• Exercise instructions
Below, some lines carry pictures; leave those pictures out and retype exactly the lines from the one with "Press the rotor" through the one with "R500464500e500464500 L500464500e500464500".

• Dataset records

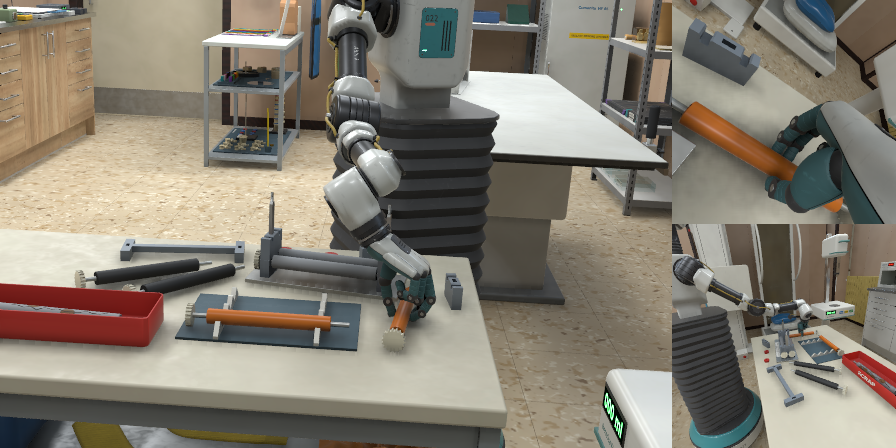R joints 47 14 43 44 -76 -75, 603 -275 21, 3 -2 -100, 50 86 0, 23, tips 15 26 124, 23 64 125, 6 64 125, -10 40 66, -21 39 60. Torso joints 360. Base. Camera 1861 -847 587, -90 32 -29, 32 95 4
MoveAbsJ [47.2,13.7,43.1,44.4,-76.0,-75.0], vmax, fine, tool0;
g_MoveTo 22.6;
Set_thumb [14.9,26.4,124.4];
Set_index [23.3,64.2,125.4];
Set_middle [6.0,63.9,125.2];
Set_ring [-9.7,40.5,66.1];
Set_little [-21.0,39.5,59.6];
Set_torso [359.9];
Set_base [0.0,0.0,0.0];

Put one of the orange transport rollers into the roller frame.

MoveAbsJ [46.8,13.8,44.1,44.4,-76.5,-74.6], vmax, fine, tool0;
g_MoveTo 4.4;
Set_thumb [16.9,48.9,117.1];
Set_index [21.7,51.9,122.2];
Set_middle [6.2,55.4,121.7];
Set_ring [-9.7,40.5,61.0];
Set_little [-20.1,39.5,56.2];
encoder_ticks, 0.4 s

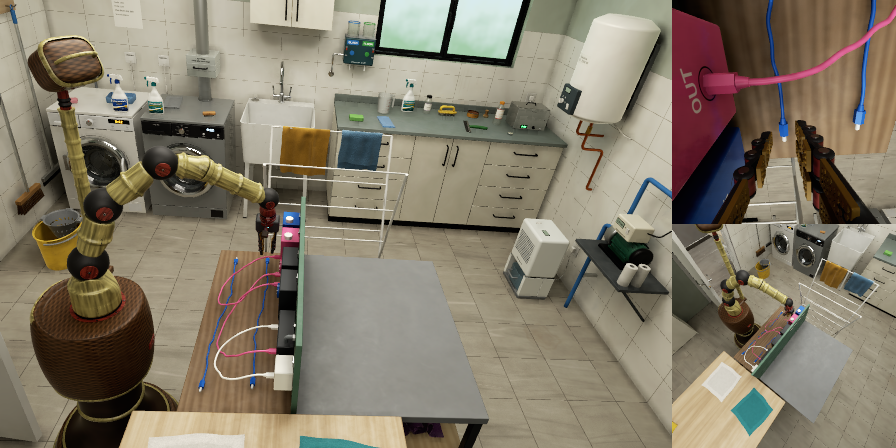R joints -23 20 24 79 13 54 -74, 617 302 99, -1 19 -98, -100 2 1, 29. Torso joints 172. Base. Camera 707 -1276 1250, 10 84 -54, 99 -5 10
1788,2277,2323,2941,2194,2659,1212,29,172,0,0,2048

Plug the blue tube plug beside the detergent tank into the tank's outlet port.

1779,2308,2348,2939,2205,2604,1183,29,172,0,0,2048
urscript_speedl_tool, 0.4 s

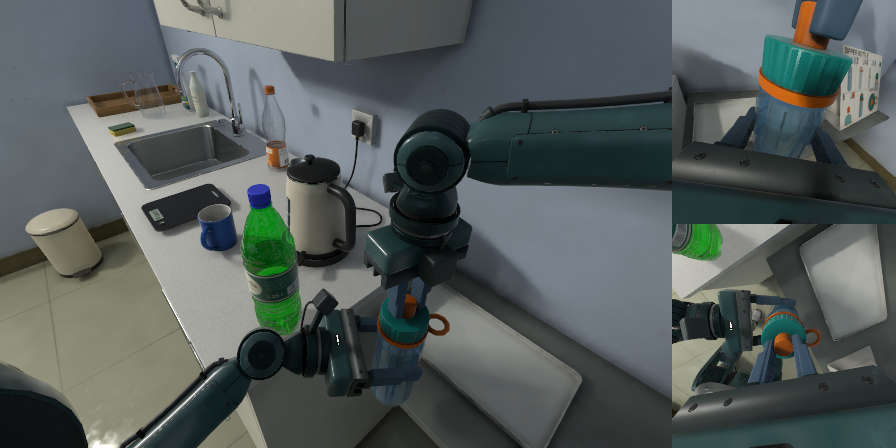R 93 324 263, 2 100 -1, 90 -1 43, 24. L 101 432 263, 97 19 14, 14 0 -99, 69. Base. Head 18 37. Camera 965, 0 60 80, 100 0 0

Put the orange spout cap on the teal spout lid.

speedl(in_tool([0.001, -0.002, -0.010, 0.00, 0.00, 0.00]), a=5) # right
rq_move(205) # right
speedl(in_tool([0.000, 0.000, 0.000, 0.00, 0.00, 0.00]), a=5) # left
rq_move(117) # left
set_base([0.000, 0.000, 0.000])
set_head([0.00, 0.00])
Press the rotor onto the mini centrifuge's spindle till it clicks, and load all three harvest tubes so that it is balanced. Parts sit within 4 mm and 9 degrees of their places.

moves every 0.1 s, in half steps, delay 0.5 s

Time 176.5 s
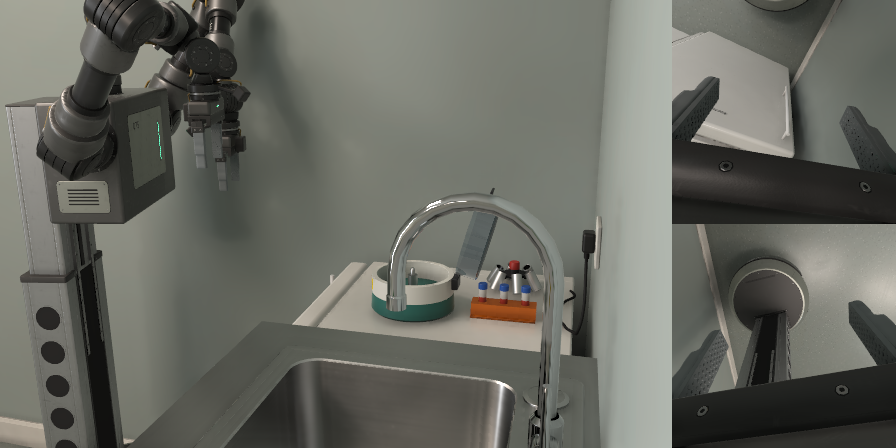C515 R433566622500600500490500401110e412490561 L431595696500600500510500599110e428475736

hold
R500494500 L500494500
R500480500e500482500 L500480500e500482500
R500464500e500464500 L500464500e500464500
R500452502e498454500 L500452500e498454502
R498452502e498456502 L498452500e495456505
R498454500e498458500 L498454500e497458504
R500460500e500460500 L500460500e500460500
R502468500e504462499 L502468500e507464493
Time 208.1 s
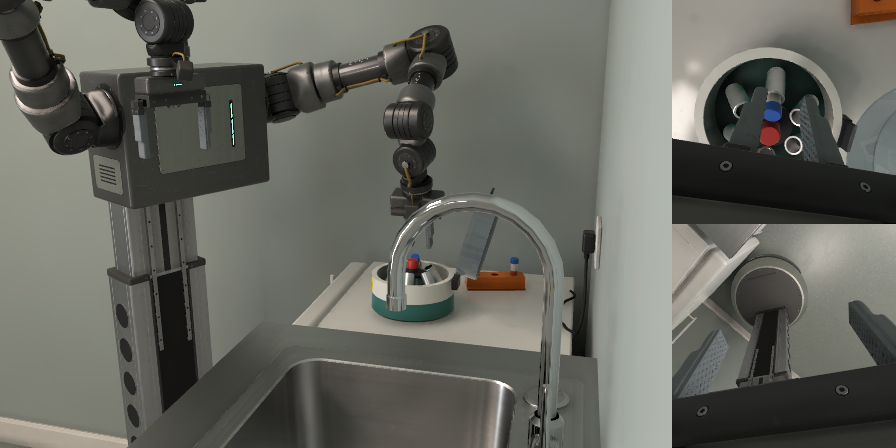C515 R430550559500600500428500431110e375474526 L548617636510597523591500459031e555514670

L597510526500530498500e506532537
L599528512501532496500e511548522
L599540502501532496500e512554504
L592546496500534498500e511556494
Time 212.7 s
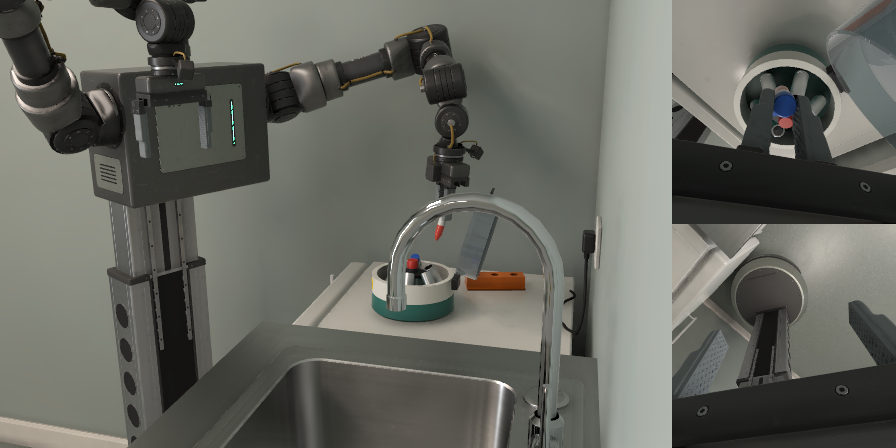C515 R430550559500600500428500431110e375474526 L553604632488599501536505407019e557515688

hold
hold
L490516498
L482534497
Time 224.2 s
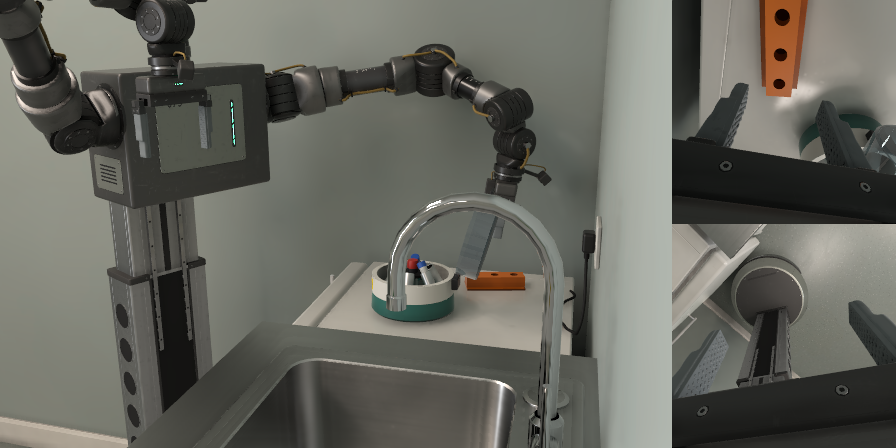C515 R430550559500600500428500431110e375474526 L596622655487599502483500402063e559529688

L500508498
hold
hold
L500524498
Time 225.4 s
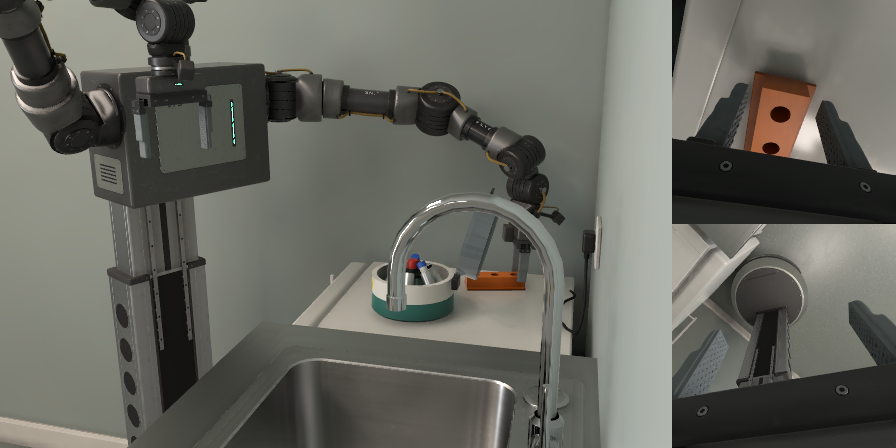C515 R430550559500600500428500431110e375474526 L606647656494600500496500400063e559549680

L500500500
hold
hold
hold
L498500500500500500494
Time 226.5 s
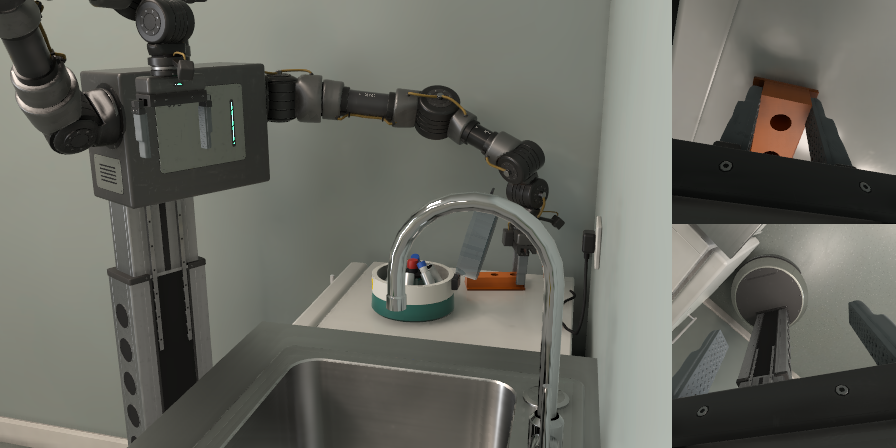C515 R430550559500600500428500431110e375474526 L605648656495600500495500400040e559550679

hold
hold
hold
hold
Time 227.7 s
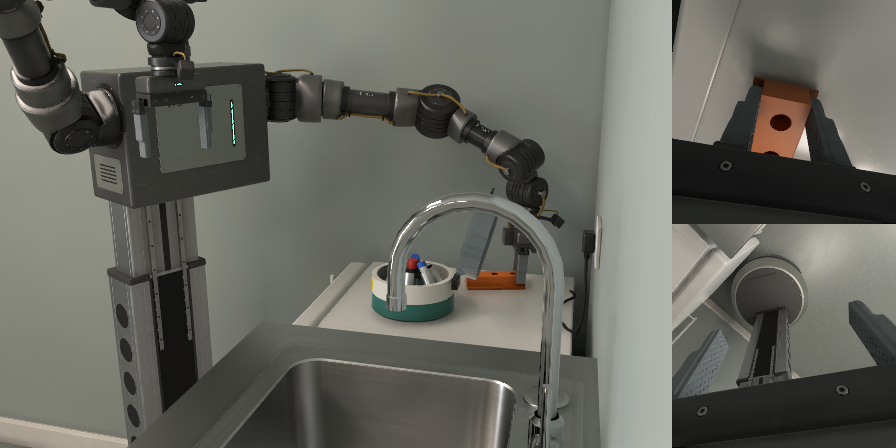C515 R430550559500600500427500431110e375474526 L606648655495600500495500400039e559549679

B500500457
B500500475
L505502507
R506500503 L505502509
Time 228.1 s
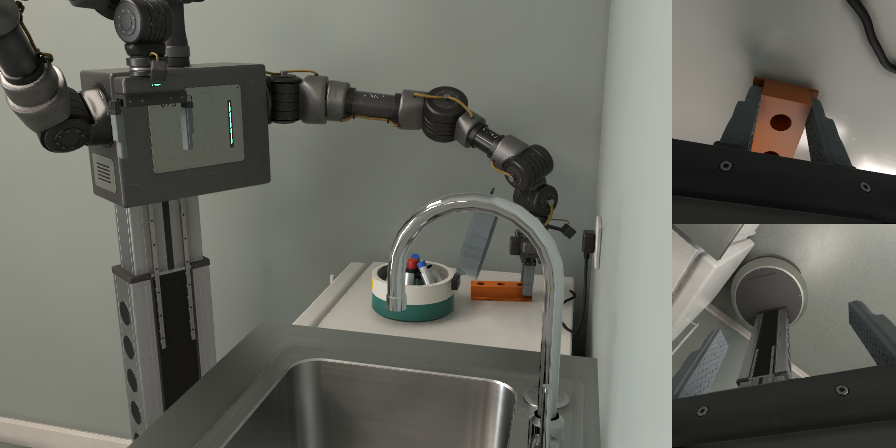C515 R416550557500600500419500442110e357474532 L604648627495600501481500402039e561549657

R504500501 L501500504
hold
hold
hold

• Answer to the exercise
Press the rotor onto the mini centrifuge's spindle till it clicks, and load all three harvest tubes so that it is balanced. Parts sit within 4 mm and 9 degrees of their places.

moves every 0.1 s, in half steps, delay 0.5 s

Time 176.5 s
C515 R433566622500600500490500401110e412490561 L431595696500600500510500599110e428475736

hold
R500494500 L500494500
R500480500e500482500 L500480500e500482500
R500464500e500464500 L500464500e500464500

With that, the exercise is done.